Nguyen Quynh C, Tasdizen Tolga, Alirezaei Mitra, Mane Heran, Yue Xiaohe, Merchant Junaid S, Yu Weijun, Drew Laura, Li Dapeng, Nguyen Thu T
Department of Epidemiology and Biostatistics, University of Maryland School of Public Health, College Park, MD, United States.
Department of Electrical and Computer Engineering, Scientific Computing and Imaging Institute, University of Utah, Salt Lake City, UT, United States.
SSM Popul Health. 2024 Apr 19;26:101670. doi: 10.1016/j.ssmph.2024.101670. eCollection 2024 Jun.
This study utilizes innovative computer vision methods alongside Google Street View images to characterize neighborhood built environments across Utah.
Convolutional Neural Networks were used to create indicators of street greenness, crosswalks, and building type on 1.4 million Google Street View images. The demographic and medical profiles of Utah residents came from the Utah Population Database (UPDB). We implemented hierarchical linear models with individuals nested within zip codes to estimate associations between neighborhood built environment features and individual-level obesity and diabetes, controlling for individual- and zip code-level characteristics (n = 1,899,175 adults living in Utah in 2015). Sibling random effects models were implemented to account for shared family attributes among siblings (n = 972,150) and twins (n = 14,122).
Consistent with prior neighborhood research, the variance partition coefficients (VPC) of our unadjusted models nesting individuals within zip codes were relatively small (0.5%-5.3%), except for HbA1c (VPC = 23%), suggesting a small percentage of the outcome variance is at the zip code-level. However, proportional change in variance (PCV) attributable to zip codes after the inclusion of neighborhood built environment variables and covariates ranged between 11% and 67%, suggesting that these characteristics account for a substantial portion of the zip code-level effects. Non-single-family homes (indicator of mixed land use), sidewalks (indicator of walkability), and green streets (indicator of neighborhood aesthetics) were associated with reduced diabetes and obesity. Zip codes in the third tertile for non-single-family homes were associated with a 15% reduction (PR: 0.85; 95% CI: 0.79, 0.91) in obesity and a 20% reduction (PR: 0.80; 95% CI: 0.70, 0.91) in diabetes. This tertile was also associated with a BMI reduction of -0.68 kg/m2 (95% CI: -0.95, -0.40).

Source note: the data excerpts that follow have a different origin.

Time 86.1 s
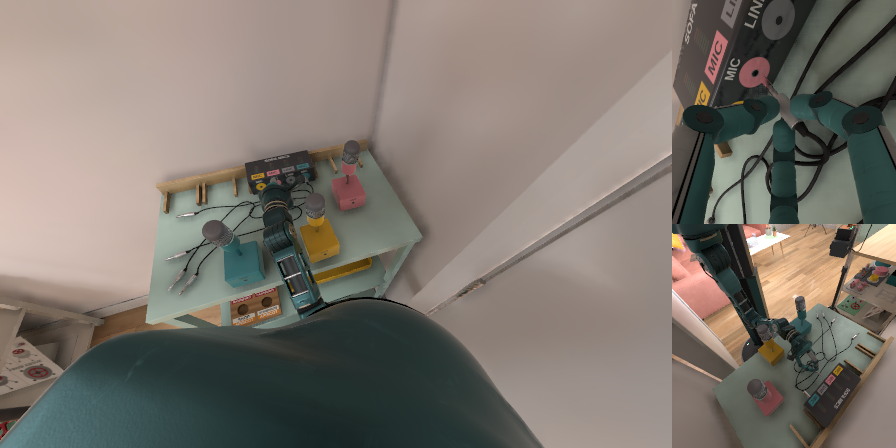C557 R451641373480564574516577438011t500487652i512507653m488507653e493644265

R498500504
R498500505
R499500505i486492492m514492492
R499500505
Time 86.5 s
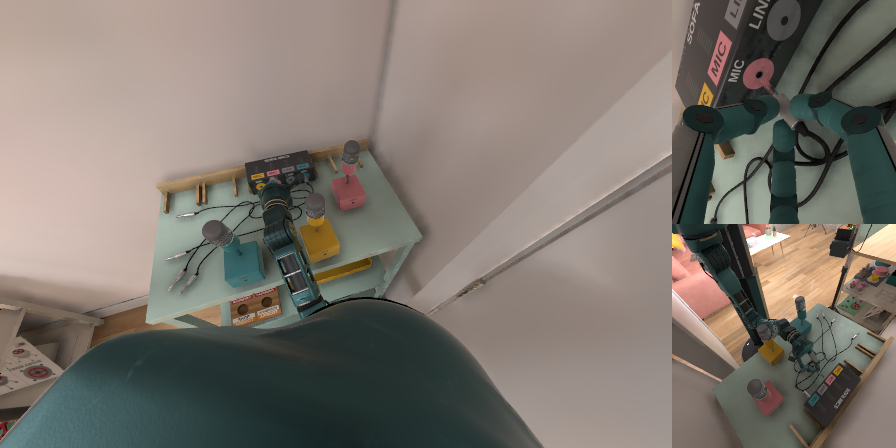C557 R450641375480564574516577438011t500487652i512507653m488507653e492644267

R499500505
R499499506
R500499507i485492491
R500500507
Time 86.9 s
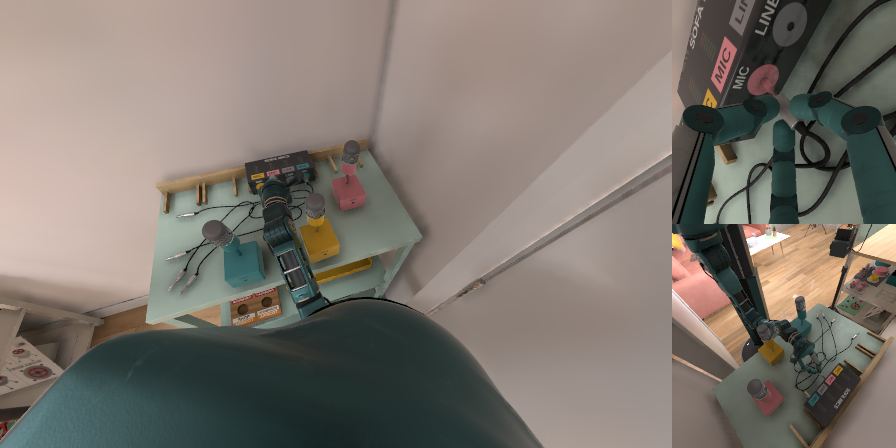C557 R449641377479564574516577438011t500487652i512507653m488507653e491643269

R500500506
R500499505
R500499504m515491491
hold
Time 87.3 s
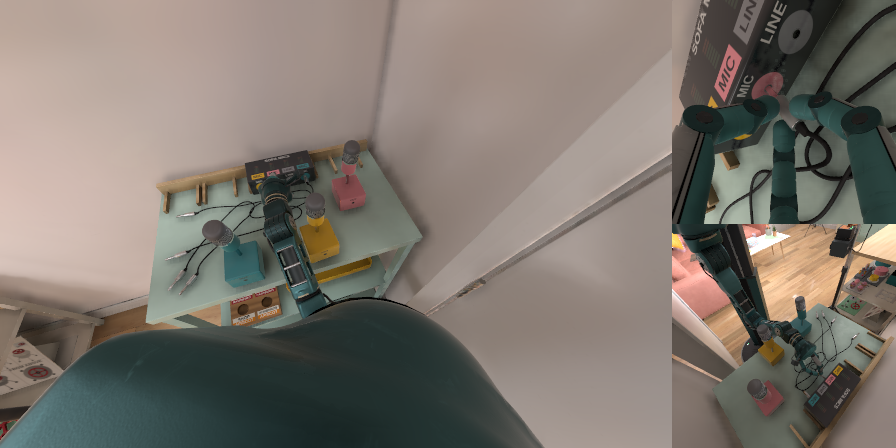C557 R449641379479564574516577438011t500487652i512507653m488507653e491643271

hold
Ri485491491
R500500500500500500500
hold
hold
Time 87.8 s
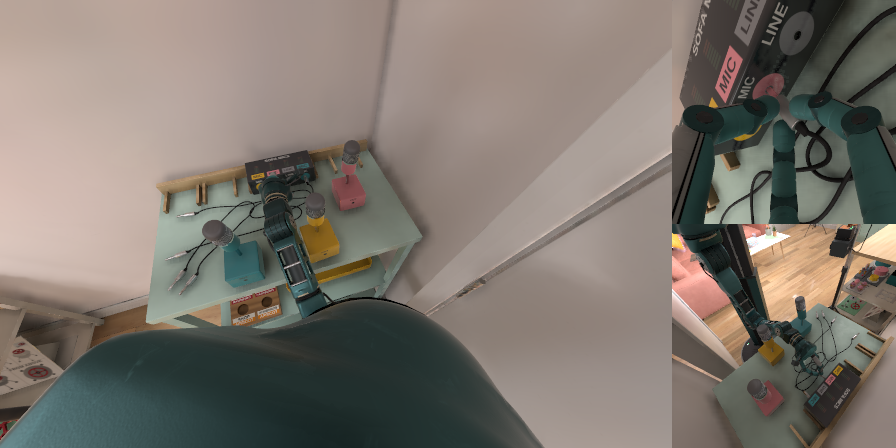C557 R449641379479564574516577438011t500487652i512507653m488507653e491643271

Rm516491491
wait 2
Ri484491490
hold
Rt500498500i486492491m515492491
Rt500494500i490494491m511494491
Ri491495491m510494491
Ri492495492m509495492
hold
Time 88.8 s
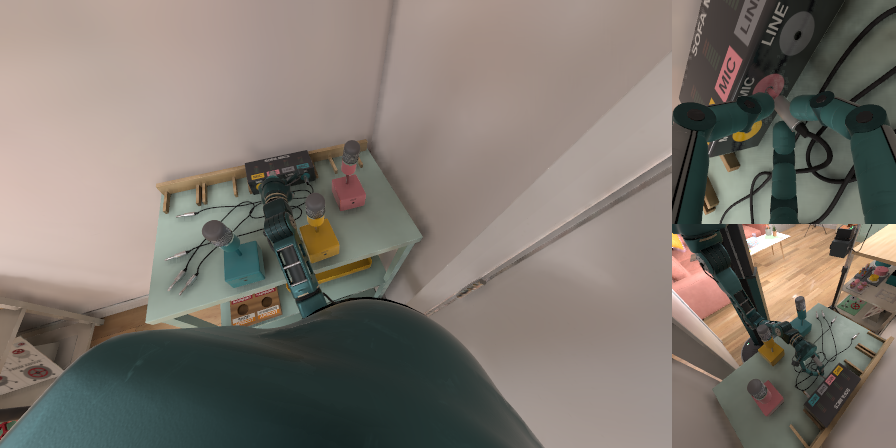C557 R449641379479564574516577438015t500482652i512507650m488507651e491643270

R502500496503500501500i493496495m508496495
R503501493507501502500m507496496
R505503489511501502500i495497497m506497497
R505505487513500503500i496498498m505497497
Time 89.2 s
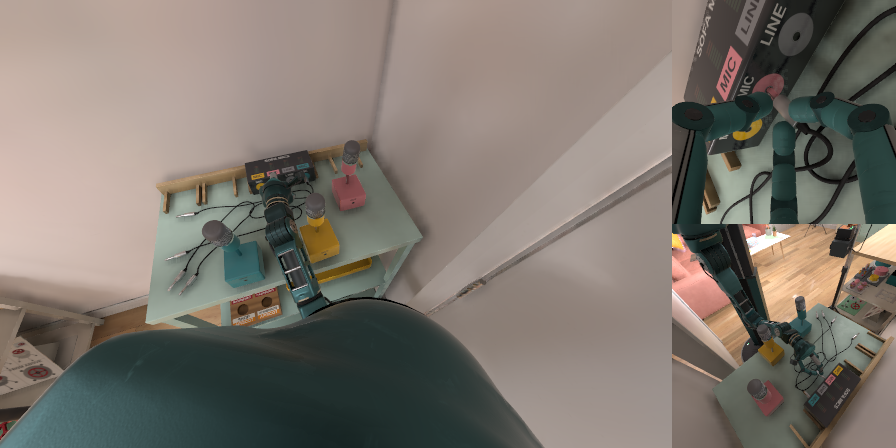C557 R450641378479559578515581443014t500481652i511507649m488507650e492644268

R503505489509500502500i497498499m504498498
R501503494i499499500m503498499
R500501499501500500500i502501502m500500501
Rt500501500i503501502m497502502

We observe associations between neighborhood characteristics and chronic diseases, accounting for biological, social, and cultural factors shared among siblings in this large population-based study.

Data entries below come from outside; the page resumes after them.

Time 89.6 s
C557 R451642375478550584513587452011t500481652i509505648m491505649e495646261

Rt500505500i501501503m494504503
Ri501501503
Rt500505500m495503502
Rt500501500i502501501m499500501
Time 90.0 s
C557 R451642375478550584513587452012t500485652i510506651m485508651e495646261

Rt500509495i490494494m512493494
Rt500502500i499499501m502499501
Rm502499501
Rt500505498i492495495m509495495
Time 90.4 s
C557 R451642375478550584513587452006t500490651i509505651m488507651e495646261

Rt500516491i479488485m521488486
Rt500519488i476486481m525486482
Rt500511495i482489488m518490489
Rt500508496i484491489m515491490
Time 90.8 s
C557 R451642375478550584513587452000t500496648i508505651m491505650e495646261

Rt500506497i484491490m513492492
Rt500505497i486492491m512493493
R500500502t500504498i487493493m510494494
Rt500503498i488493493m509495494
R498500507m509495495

本研究运用创新的计算机视觉方法以及谷歌街景图像来描绘犹他州各社区的建成环境。
利用卷积神经网络在140万张谷歌街景图像上创建街道绿化、人行横道和建筑类型指标。犹他州居民的人口统计学和医学资料来自犹他州人口数据库(UPDB)。我们实施了分层线性模型,将个体嵌套在邮政编码区域内,以估计社区建成环境特征与个体层面肥胖和糖尿病之间的关联,并控制个体和邮政编码区域层面的特征(2015年居住在犹他州的1,899,175名成年人)。实施了同胞随机效应模型以考虑兄弟姐妹(972,150人)和双胞胎(14,122人)之间共享的家庭属性。

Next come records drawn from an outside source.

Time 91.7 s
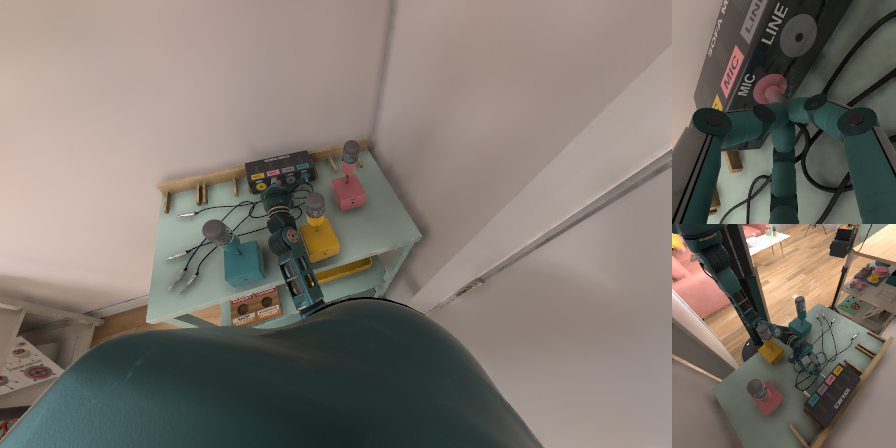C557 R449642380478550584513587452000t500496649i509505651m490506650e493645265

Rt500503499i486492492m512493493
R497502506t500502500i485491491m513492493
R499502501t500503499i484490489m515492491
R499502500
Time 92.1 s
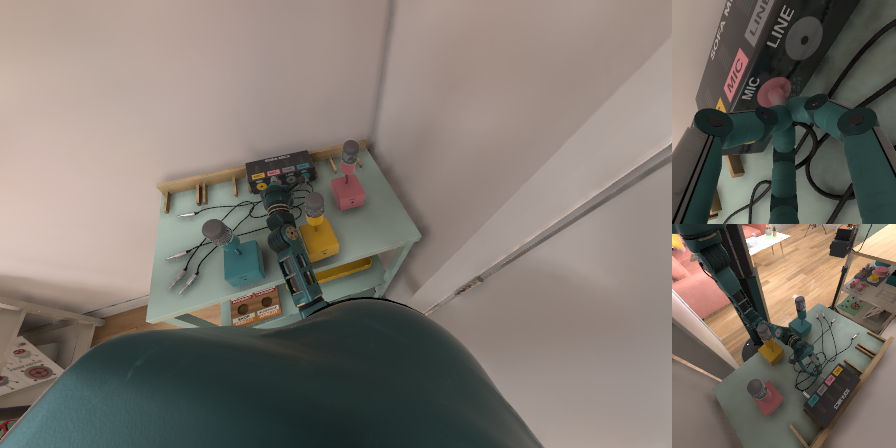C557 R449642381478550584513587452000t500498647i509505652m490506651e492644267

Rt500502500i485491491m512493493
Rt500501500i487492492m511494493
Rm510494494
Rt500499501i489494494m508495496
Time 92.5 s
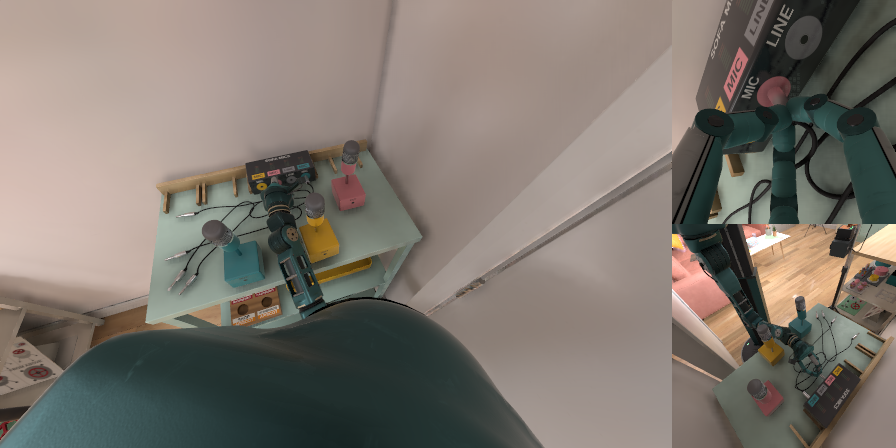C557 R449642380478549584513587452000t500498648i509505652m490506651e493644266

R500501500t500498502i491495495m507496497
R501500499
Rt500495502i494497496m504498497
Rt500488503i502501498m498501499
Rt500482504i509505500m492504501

与先前的社区研究一致,我们将个体嵌套在邮政编码区域内的未调整模型的方差划分系数(VPC)相对较小(0.5%-5.3%),糖化血红蛋白除外(VPC = 23%),这表明结果方差的一小部分在邮政编码区域层面。然而,纳入社区建成环境变量和协变量后,邮政编码区域导致的方差比例变化(PCV)在11%至67%之间,这表明这些特征占邮政编码区域层面效应的很大一部分。非独栋房屋(混合土地利用指标)、人行道(可步行性指标)和绿化街道(社区美观指标)与糖尿病和肥胖的减少相关。非独栋房屋处于第三个三分位数的邮政编码区域与肥胖减少15%(PR:0.85;95%CI:0.79,0.91)和糖尿病减少20%(PR:0.80;95%CI:0.70,0.91)相关。这个三分位数区域还与体重指数降低-0.68kg/m²(95%CI:-0.95,-0.40)相关。
在这项基于大量人群的研究中,我们观察到社区特征与慢性病之间的关联,并考虑了兄弟姐妹之间共享的生物、社会和文化因素。